Die aktuellen Ausbildungszahlen zu Beginn des neuen Schuljahres sind mehr als bescheiden. Mit ein Grund hierfür dürfte sein, dass Kanzleien, die von den Auswirkungen der Corona-Krise betroffen sind, jetzt bei Neueinstellungen erst einmal vorsichtig planen. All jenen, die noch unentschlossen sind, bietet das aktuelle Förderprogramm des Bundes hier vielleicht eine Entscheidungshilfe, damit die Corona-Krise nicht auch zu einer Krise für die berufliche Zukunft junger Menschen wird. Der Bund bietet derzeit verschiedene Ausbil-dungsprämien an, damit kleine und mittlere Unternehmen (KMU) weiterhin ausbilden und damit nicht nur eine Zukunftsperspektive für junge Menschen bieten, sondern auch den eigenen Fachkräftenachwuchs nicht gefährden. Seitens des Bundes besteht ein großes Interesse daran, das Ausbildungsniveau zu erhalten oder die Anzahl der Ausbildungsstellen im Ausbildungsjahr ab dem 01.08.2020 sogar noch zu erhöhen und auch in Zeiten von Kurzarbeit laufende Ausbildungsaktivitäten fortzusetzen. Er hat daher eine Förderrichtlinie erlassen, die am 01.08.2020 in Kraft getreten ist.

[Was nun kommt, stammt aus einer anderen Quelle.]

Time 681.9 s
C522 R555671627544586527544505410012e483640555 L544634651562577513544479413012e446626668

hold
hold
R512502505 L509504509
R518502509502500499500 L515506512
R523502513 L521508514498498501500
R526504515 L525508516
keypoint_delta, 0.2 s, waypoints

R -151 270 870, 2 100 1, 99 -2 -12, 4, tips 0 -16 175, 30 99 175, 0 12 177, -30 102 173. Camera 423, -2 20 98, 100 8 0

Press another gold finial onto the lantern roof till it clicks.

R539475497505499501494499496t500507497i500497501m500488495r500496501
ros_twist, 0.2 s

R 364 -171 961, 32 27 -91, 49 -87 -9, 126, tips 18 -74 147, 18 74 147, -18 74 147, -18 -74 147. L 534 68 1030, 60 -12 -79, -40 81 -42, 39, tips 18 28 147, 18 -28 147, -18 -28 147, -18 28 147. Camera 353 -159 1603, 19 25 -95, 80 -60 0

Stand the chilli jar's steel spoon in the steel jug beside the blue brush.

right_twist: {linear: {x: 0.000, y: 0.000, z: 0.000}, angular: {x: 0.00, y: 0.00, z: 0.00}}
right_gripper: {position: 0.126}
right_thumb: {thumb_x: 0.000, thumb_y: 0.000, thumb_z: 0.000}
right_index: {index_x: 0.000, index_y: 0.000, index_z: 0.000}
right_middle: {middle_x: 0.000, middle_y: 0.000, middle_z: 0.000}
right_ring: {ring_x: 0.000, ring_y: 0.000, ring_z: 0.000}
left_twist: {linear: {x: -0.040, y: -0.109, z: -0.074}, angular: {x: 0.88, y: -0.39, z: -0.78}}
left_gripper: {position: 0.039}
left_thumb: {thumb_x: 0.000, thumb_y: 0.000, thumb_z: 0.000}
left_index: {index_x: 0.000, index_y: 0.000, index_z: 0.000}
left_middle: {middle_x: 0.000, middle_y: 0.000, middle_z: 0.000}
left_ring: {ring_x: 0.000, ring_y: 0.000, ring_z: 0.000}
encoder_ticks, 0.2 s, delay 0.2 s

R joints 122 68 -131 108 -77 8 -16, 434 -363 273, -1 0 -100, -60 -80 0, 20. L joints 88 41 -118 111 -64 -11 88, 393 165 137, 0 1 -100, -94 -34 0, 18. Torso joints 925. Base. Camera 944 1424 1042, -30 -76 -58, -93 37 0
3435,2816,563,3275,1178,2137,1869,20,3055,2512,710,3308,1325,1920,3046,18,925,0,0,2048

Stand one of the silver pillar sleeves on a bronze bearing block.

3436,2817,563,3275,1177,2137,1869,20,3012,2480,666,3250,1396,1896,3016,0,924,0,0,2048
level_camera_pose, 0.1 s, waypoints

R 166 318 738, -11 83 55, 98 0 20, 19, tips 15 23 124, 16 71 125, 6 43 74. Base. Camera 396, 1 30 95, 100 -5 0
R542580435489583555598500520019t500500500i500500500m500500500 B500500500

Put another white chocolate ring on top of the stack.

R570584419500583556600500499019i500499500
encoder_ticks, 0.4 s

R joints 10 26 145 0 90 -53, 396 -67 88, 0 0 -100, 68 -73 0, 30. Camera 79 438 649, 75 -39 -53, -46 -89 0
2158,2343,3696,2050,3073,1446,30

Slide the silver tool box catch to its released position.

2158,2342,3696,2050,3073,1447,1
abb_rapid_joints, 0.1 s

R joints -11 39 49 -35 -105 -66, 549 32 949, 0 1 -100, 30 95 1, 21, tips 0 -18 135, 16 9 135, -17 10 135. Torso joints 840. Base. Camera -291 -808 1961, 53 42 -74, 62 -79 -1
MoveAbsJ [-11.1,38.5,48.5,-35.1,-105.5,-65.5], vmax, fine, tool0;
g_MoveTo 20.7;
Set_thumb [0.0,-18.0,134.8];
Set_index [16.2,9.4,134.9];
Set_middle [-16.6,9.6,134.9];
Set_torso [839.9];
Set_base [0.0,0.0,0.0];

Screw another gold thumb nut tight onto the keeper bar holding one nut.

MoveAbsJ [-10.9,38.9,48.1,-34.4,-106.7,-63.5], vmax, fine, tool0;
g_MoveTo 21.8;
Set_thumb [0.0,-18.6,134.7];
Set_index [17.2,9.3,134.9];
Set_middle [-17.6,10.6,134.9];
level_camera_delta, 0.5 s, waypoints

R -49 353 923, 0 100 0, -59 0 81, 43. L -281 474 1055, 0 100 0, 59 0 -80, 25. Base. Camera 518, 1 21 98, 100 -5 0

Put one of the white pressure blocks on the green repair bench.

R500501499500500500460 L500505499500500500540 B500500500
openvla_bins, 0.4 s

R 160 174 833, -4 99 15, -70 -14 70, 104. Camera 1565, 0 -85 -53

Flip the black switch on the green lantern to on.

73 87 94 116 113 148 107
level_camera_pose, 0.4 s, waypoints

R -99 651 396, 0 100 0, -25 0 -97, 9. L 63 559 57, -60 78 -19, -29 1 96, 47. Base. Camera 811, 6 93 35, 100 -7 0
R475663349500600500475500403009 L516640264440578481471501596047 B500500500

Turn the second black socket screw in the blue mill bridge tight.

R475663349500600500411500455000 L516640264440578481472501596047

Nachstehend möchten wir Ihnen einen kurzen Überblick über die vier Förderbereiche des Programmes „Ausbildungsplätze sichern“ geben:

1.   „Ausbildungsprämie“ bei Erhalt des Ausbildungsniveaus

Die Ausbildungsprämie beträgt einmalig 2.000 Euro für jeden Ausbildungsvertrag. Sie wird gewährt, wenn der Ausbildungsbetrieb die Zahl der für das neue Ausbildungsjahr geschlossenen Ausbildungs-verträge auf dem durchschnittlichen Niveau der letzten drei Jahre hält.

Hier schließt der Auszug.